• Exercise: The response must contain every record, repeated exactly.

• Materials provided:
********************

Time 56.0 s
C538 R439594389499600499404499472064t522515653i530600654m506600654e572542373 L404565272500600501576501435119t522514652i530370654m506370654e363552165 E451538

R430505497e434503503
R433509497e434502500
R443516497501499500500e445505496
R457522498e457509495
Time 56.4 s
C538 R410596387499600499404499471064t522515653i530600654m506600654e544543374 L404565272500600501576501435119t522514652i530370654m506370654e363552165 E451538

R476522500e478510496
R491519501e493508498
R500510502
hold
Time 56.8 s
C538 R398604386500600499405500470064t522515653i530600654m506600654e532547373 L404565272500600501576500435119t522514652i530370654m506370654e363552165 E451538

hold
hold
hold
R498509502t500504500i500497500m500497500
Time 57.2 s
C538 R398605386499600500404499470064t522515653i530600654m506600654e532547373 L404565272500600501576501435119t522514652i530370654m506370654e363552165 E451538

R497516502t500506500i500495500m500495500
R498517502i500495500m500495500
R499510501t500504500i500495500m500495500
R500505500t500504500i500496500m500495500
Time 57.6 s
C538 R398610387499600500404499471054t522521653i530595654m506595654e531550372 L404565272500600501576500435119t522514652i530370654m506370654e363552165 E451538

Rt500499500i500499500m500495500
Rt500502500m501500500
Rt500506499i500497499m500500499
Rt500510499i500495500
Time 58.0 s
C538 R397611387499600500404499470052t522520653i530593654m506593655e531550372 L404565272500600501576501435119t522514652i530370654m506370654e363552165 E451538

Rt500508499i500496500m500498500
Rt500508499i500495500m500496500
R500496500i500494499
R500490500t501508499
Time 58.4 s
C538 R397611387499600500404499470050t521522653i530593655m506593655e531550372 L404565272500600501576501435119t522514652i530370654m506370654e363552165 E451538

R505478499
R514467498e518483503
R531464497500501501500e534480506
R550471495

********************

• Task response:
Time 56.0 s
C538 R439594389499600499404499472064t522515653i530600654m506600654e572542373 L404565272500600501576501435119t522514652i530370654m506370654e363552165 E451538

R430505497e434503503
R433509497e434502500
R443516497501499500500e445505496
R457522498e457509495
Time 56.4 s
C538 R410596387499600499404499471064t522515653i530600654m506600654e544543374 L404565272500600501576501435119t522514652i530370654m506370654e363552165 E451538

R476522500e478510496
R491519501e493508498
R500510502
hold
Time 56.8 s
C538 R398604386500600499405500470064t522515653i530600654m506600654e532547373 L404565272500600501576500435119t522514652i530370654m506370654e363552165 E451538

hold
hold
hold
R498509502t500504500i500497500m500497500
Time 57.2 s
C538 R398605386499600500404499470064t522515653i530600654m506600654e532547373 L404565272500600501576501435119t522514652i530370654m506370654e363552165 E451538

R497516502t500506500i500495500m500495500
R498517502i500495500m500495500
R499510501t500504500i500495500m500495500
R500505500t500504500i500496500m500495500
Time 57.6 s
C538 R398610387499600500404499471054t522521653i530595654m506595654e531550372 L404565272500600501576500435119t522514652i530370654m506370654e363552165 E451538

Rt500499500i500499500m500495500
Rt500502500m501500500
Rt500506499i500497499m500500499
Rt500510499i500495500
Time 58.0 s
C538 R397611387499600500404499470052t522520653i530593654m506593655e531550372 L404565272500600501576501435119t522514652i530370654m506370654e363552165 E451538

Rt500508499i500496500m500498500
Rt500508499i500495500m500496500
R500496500i500494499
R500490500t501508499
Time 58.4 s
C538 R397611387499600500404499470050t521522653i530593655m506593655e531550372 L404565272500600501576501435119t522514652i530370654m506370654e363552165 E451538

R505478499
R514467498e518483503
R531464497500501501500e534480506
R550471495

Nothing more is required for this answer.